How can I change Tensorflow's 'SAME' padding in Pytorch?

I have Tensorflow code as follow:

kernel_x = tf.reshape(tf.constant([[0, 0], [-1, 1]], tf.float32), [2, 2, 1, 1])
gradient_orig = tf.nn.conv2d(input_tensor, kernel_x, strides=[1, 1, 1, 1], padding='SAME')

I’ll change this code for Pytorch but I have some trouble.

import torch
import torch.nn.functional as F

kernel_x = torch.tensor([[0, 0], [-1, 1]], dtype=torch.float32).view(1, 1, 2, 2)
gradient_orig = F.conv2d(input_tensor, kernel_x, stride=1, padding= ??? )

how can I do the same operation with Tensorflow’s ‘SAME’ padding in this setting?

Did you try to pass padding="same"?

I tried, but I think I got the different results.

import tensorflow as tf

kernel = tf.reshape(tf.constant([[0, 0], [-1, 1]], tf.float32), [2, 2, 1, 1])
input_tensor = tf.reshape(tf.constant([[1,1],[1, 2]], tf.float32), [2, 2, 1, 1])
gradient_orig = tf.nn.conv2d(input_tensor, kernel, strides=[1, 1, 1, 1], padding='SAME')
print(gradient_orig)
tf.Tensor(
[[[[-1.]]

  [[ 0.]]]


 [[[-2.]]

  [[ 0.]]]], shape=(2, 2, 1, 1), dtype=float32)
import torch
import torch.nn.functional as F

kernel_x = torch.tensor([[0, 0], [-1, 1]], dtype=torch.float32).view(1, 1, 2, 2)
input_tensor = torch.tensor([[1,1],[1,2]], dtype=torch.float32).view(1,1,2,2)
gradient_orig = F.conv2d(input_tensor, kernel_x, stride=1, padding="same")
print(gradient_orig)
tensor([[[[ 1., -2.],
          [ 0.,  0.]]]])

I implement both simple code for the test, but results seem different.
and I got Warning message :
“UserWarning: Using padding=‘same’ with even kernel lengths and odd dilation may require a zero-padded copy of the input be created (Triggered internally at …\aten\src\ATen\native\Convolution.cpp:647.)”

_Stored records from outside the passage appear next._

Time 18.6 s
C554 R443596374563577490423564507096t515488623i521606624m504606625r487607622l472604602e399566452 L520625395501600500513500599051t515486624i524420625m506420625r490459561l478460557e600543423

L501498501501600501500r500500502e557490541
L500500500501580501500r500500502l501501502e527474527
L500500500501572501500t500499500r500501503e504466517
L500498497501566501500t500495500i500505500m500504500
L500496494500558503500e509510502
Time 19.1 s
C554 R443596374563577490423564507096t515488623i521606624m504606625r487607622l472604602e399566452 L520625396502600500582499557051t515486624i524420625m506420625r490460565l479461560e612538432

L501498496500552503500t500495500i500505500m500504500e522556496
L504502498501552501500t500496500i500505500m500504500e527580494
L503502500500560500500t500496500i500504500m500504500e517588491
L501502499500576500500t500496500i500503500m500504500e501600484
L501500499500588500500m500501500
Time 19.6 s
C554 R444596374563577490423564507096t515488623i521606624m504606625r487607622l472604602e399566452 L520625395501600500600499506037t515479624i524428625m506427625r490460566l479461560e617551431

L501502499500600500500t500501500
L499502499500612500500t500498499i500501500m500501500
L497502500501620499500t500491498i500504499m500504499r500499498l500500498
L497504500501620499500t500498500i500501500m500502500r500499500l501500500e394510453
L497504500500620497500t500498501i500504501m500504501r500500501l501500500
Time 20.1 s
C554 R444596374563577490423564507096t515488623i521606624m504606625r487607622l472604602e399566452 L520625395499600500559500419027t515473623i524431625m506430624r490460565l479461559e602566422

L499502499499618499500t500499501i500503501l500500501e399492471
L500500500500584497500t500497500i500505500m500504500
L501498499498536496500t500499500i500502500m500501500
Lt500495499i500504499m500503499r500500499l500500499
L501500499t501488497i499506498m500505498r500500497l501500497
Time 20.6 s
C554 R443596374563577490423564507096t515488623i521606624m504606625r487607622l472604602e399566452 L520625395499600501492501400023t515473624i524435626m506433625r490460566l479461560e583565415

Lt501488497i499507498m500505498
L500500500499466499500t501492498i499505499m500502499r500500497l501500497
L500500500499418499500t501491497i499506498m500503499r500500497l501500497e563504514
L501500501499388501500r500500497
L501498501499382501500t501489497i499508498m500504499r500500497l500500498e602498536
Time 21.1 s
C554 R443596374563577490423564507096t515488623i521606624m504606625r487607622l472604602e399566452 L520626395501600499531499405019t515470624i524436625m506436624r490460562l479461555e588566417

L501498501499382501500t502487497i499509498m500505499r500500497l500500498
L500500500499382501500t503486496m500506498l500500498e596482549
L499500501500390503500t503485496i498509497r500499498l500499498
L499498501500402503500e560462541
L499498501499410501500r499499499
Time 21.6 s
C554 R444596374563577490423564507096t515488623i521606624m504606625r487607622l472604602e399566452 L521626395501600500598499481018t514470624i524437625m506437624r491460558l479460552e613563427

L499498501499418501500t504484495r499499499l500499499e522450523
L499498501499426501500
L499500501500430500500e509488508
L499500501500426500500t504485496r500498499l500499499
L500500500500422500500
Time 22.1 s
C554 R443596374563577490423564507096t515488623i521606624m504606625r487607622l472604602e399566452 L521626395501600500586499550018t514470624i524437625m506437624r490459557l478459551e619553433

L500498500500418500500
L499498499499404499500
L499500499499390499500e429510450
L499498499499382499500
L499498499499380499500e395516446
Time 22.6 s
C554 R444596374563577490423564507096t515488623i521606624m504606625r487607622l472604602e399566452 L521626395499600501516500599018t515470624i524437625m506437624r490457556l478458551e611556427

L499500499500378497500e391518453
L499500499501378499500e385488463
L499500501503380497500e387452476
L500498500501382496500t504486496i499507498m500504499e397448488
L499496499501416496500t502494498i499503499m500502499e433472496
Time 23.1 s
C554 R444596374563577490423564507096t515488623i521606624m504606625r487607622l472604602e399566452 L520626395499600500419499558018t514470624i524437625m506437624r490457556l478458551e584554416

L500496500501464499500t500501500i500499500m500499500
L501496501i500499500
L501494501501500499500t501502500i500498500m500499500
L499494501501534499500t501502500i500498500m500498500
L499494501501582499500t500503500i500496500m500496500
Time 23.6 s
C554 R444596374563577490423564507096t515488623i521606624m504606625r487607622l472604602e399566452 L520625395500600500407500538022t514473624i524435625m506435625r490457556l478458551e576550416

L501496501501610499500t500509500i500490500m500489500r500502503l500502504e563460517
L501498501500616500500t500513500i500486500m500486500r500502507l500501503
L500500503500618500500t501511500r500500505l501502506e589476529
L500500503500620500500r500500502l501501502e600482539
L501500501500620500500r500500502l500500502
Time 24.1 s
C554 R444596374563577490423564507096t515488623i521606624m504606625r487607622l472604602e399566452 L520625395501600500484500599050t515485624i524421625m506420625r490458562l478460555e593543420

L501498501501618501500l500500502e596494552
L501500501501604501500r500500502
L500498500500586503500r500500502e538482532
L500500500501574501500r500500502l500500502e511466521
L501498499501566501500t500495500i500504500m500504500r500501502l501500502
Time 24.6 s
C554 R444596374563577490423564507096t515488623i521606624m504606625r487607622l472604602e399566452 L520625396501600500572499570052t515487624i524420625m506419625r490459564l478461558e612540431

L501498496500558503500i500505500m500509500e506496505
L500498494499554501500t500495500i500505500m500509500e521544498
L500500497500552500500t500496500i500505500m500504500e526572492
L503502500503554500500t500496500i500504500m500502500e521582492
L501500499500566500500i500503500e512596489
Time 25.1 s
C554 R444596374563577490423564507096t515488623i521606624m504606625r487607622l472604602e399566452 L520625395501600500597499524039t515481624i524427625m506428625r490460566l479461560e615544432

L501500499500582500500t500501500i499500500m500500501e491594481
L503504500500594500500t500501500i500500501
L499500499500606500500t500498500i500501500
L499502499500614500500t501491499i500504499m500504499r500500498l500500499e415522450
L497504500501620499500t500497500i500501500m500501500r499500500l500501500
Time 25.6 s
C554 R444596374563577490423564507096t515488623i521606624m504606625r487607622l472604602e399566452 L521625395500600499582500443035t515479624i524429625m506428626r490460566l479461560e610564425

I’m sorry that I don’t know about tensorflow’s tensor shape… maybe the difficulty came from this problem

I think you might be mixing shapes, as e.g. in TF it seems your input has 2 samples.
From the TF/Keras docs:

Input shape
4+D tensor with shape: batch_shape + (channels, rows, cols) if data_format='channels_first' or 4+D tensor with shape: batch_shape + (rows, cols, channels) if data_format='channels_last'.

In both memory formats the first dimension should represent the batch dimension, which is set to 2 in your example while it’s 1 in PyTorch.